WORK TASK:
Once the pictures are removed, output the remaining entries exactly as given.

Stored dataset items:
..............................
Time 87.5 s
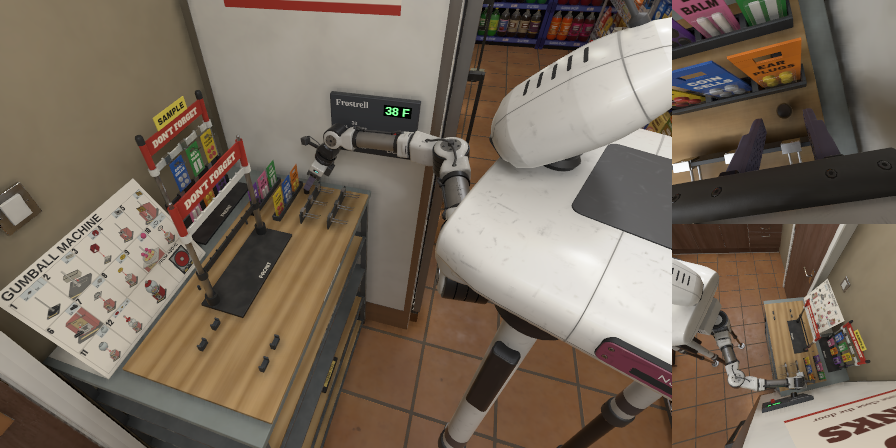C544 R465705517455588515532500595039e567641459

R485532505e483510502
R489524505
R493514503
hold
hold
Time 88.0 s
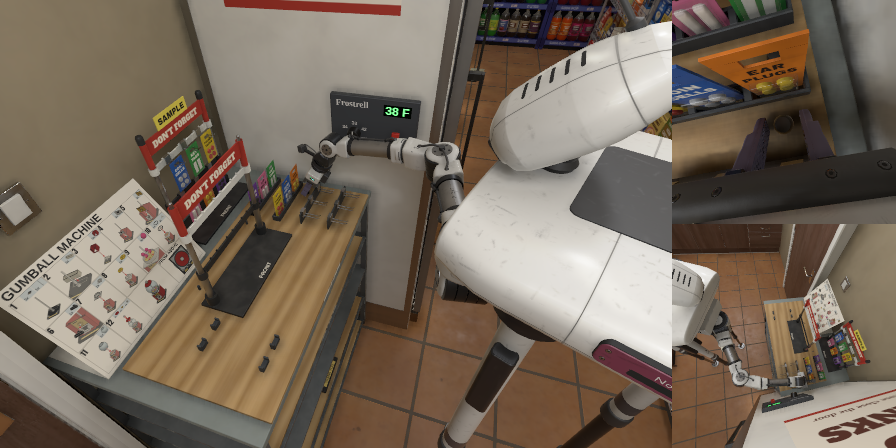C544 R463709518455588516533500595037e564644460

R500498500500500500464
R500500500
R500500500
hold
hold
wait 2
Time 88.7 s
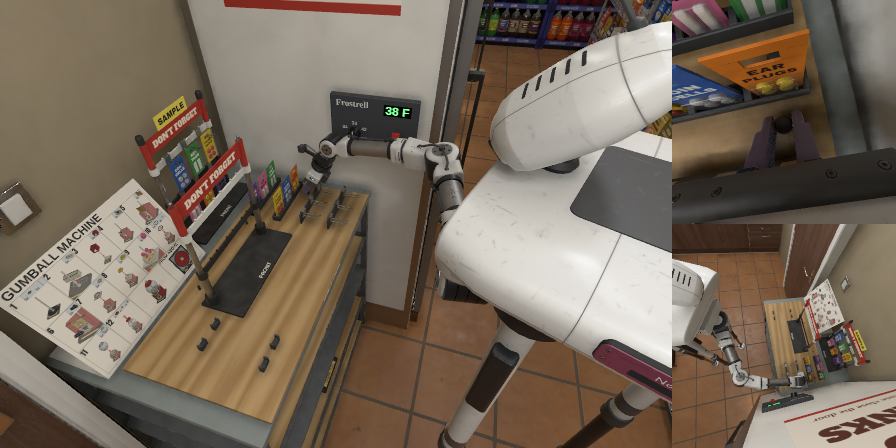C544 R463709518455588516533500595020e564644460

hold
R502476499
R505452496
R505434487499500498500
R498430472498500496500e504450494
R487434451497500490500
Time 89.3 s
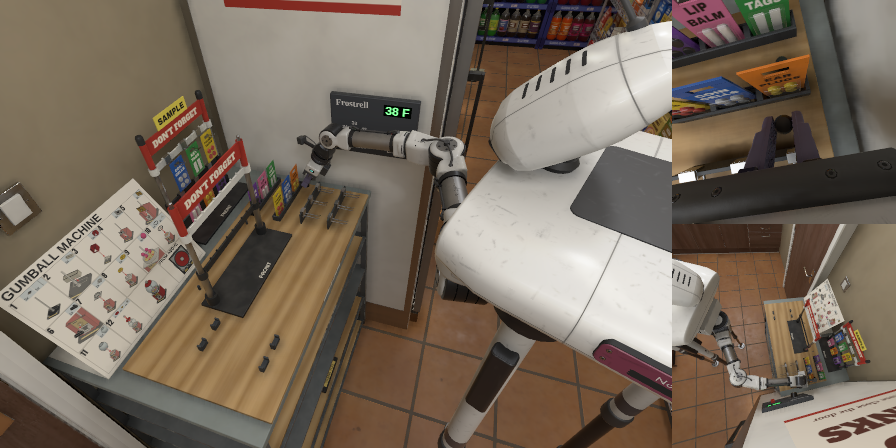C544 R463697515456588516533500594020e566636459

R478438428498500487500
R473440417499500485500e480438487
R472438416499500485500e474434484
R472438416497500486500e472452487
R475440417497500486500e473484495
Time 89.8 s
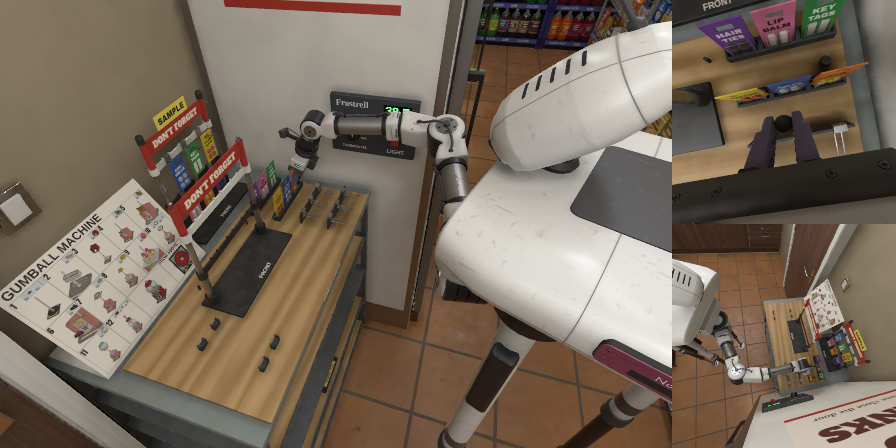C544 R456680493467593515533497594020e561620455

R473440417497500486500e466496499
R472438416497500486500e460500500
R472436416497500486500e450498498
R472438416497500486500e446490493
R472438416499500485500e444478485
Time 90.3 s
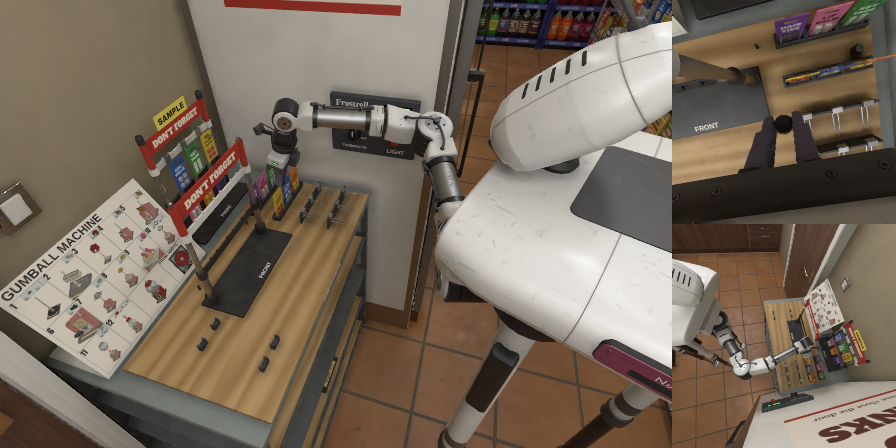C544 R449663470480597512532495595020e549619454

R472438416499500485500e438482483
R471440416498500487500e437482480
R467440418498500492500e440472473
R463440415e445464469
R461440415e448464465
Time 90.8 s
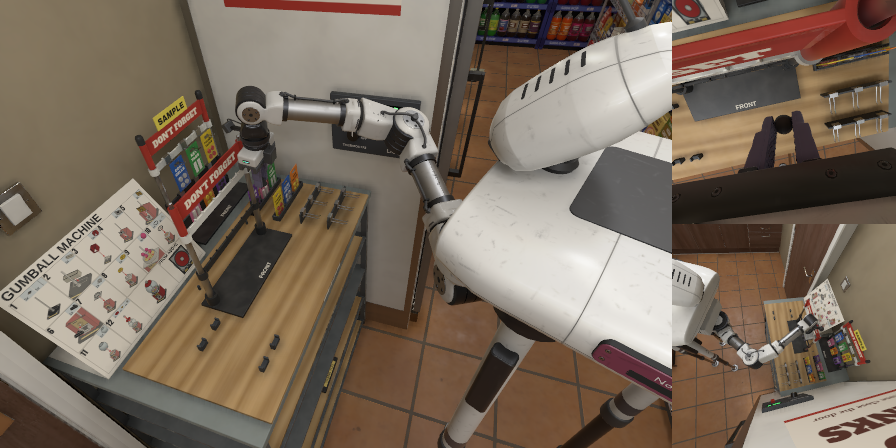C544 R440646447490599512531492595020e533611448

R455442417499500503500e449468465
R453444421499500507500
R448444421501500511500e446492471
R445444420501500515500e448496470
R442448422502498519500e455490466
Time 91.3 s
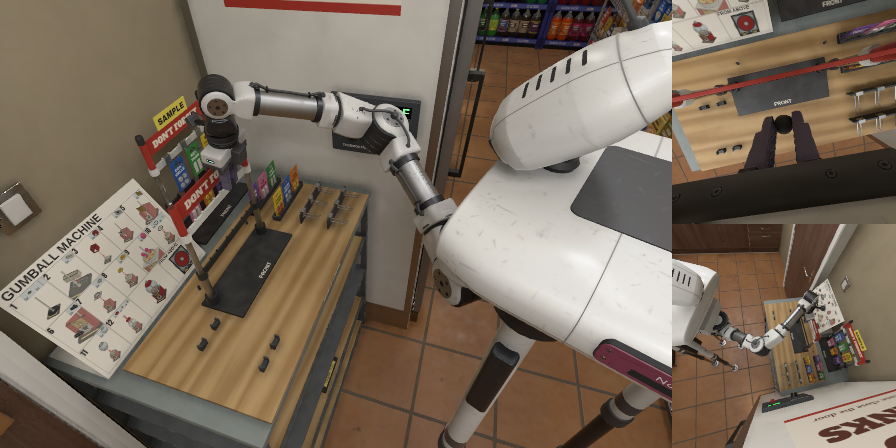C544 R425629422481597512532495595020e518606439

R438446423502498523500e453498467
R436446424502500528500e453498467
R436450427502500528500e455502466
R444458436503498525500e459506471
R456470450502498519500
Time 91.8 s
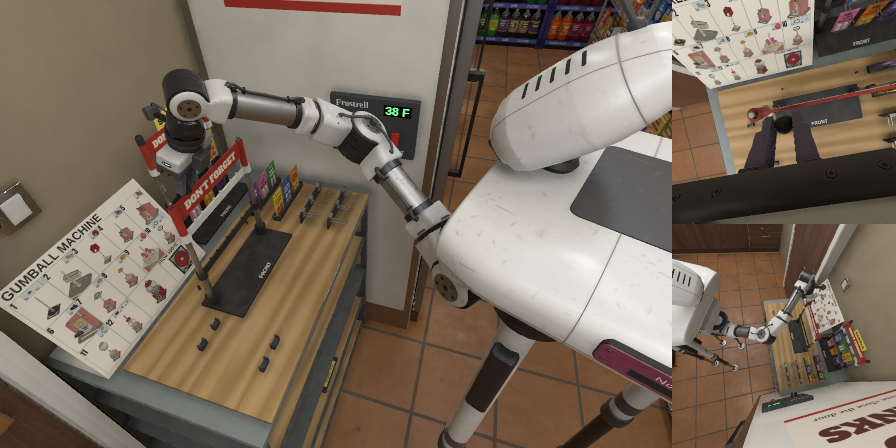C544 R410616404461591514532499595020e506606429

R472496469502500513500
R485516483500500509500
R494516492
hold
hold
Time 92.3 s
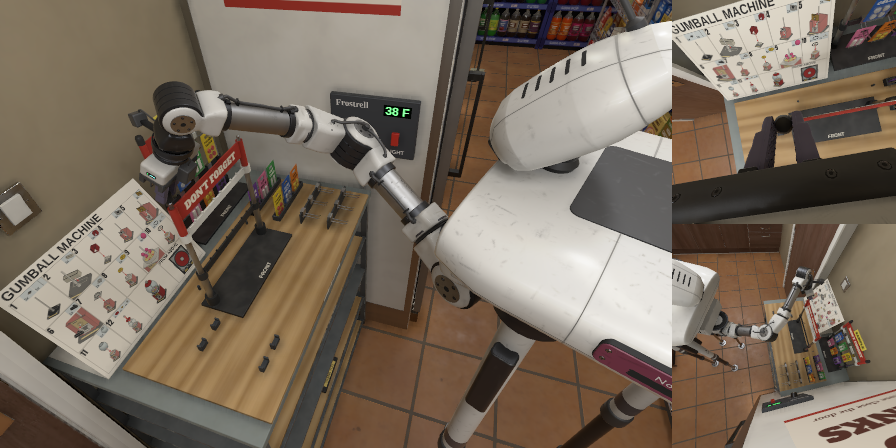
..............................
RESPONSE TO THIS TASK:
Time 87.5 s
C544 R465705517455588515532500595039e567641459

R485532505e483510502
R489524505
R493514503
hold
hold
Time 88.0 s
C544 R463709518455588516533500595037e564644460

R500498500500500500464
R500500500
R500500500
hold
hold
wait 2
Time 88.7 s
C544 R463709518455588516533500595020e564644460

hold
R502476499
R505452496
R505434487499500498500
R498430472498500496500e504450494
R487434451497500490500
Time 89.3 s
C544 R463697515456588516533500594020e566636459

R478438428498500487500
R473440417499500485500e480438487
R472438416499500485500e474434484
R472438416497500486500e472452487
R475440417497500486500e473484495
Time 89.8 s
C544 R456680493467593515533497594020e561620455

R473440417497500486500e466496499
R472438416497500486500e460500500
R472436416497500486500e450498498
R472438416497500486500e446490493
R472438416499500485500e444478485
Time 90.3 s
C544 R449663470480597512532495595020e549619454

R472438416499500485500e438482483
R471440416498500487500e437482480
R467440418498500492500e440472473
R463440415e445464469
R461440415e448464465
Time 90.8 s
C544 R440646447490599512531492595020e533611448

R455442417499500503500e449468465
R453444421499500507500
R448444421501500511500e446492471
R445444420501500515500e448496470
R442448422502498519500e455490466
Time 91.3 s
C544 R425629422481597512532495595020e518606439

R438446423502498523500e453498467
R436446424502500528500e453498467
R436450427502500528500e455502466
R444458436503498525500e459506471
R456470450502498519500
Time 91.8 s
C544 R410616404461591514532499595020e506606429

R472496469502500513500
R485516483500500509500
R494516492
hold
hold
Time 92.3 s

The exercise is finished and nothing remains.